Design and develop multi-scale query processing technologies for efficient and timely processing of ad-hoc queries over huge data volumes.
A key assumption underlying contemporary database architectures is to prepare the database storage and processing scheme for instant delivery of precisely articulated queries (e.g., fetch based on key or simple (join) predicates). However, ad-hoc querying hardly ever is precise, i.e., based on a formulation that can be answered quickly. Instead, aggregate queries and summaries over large subspaces are the scheme for the user to zoom in onto the answer set. Consequently, the query interaction paradigm has reached its end of life in the context of extreme large databases constructed from scientific experiments (e.g., astronomy) and large scale distributed sensory systems (e.g., health, surveillance, logistics).
Description of work
Current systems cannot cope with such ad hoc queries over large datasets. We plan to investigate a completely new query processing paradigm that removes many of the current restrictions. For example, modern systems need to load and analyze all data before being able to process it. Our architecture aims at an incremental data consumption driven by processing needs, i.e., no need to load, analyze and store data not used by queries. Another pitfall of modern systems is the need to build a priori and complete query accelerators, i.e., indexes. This is prohibitive with huge datasets as it would cost an enormous amount of time unless we know exactly which portions of the data are relevant. However, this is not the case for ad hoc query processing.
We aim for a scheme that summarizes data portions succinctly, replace them by analytical models, and adaptively partition the database storage using the “database cracking schemes” pioneered at CWI [1,2]. The idea is that all necessary accelerators are built incrementally, automatically and in a transparent way to the user and the challenge is to achieve this with ad hoc queries in huge datasets. To achieve the goals described above, the query execution engine is replaced by a new one that can detect answer convergence and also can exploit randomized sub-plan evaluation to tackle the query load.

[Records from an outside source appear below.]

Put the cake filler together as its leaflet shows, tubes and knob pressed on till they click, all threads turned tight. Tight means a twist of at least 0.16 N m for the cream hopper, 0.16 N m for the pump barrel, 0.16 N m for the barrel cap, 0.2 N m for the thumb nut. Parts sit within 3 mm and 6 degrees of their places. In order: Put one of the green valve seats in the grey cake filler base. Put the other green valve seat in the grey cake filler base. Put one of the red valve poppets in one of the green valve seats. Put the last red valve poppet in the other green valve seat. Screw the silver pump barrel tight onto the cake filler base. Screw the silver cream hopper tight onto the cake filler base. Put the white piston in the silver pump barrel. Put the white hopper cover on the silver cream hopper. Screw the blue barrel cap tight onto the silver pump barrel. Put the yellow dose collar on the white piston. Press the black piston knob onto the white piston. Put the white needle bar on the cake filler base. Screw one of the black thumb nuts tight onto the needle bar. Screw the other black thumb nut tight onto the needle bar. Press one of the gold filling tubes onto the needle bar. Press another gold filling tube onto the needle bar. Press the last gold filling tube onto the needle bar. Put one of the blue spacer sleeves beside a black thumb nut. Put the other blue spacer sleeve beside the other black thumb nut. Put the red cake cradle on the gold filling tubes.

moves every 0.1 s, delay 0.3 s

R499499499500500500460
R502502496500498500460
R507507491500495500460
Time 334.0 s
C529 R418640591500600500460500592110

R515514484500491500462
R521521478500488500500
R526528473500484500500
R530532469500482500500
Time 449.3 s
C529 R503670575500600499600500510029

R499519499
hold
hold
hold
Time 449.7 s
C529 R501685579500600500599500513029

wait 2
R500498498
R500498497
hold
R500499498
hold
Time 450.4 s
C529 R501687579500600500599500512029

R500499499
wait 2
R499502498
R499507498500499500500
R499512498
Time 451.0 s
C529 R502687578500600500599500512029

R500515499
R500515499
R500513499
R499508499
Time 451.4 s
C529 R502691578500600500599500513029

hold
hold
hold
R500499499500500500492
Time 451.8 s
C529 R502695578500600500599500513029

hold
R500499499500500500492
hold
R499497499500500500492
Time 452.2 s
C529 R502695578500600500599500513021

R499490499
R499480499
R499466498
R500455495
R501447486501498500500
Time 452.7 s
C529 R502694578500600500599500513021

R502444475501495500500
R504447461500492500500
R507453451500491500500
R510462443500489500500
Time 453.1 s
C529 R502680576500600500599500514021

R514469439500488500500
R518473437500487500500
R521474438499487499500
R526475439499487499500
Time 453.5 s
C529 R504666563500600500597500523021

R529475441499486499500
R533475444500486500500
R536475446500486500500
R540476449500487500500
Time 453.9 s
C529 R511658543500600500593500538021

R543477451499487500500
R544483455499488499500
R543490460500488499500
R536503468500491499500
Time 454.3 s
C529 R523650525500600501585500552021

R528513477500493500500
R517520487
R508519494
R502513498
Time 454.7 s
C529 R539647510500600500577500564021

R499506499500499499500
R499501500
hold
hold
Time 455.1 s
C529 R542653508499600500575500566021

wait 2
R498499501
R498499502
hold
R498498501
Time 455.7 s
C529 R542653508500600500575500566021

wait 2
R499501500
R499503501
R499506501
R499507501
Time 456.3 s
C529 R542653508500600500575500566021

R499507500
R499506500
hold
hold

The approach taken is evaluated against the databases provided by KNMI, TomTom and Hyves in particular, but extended to cover other science databases as well. These offer good examples of our motivation scenarios. For example, TomTom contains a massive database that is queried continuously by numerous users. Given the vast amount of users, queries are ad hoc, continuously changing focus and given the nature of the application, answers need to be formulated fast otherwise they are not useful. Our approach aims to tackle exactly these kinds of problems with fast answers of ad hoc queries over huge data.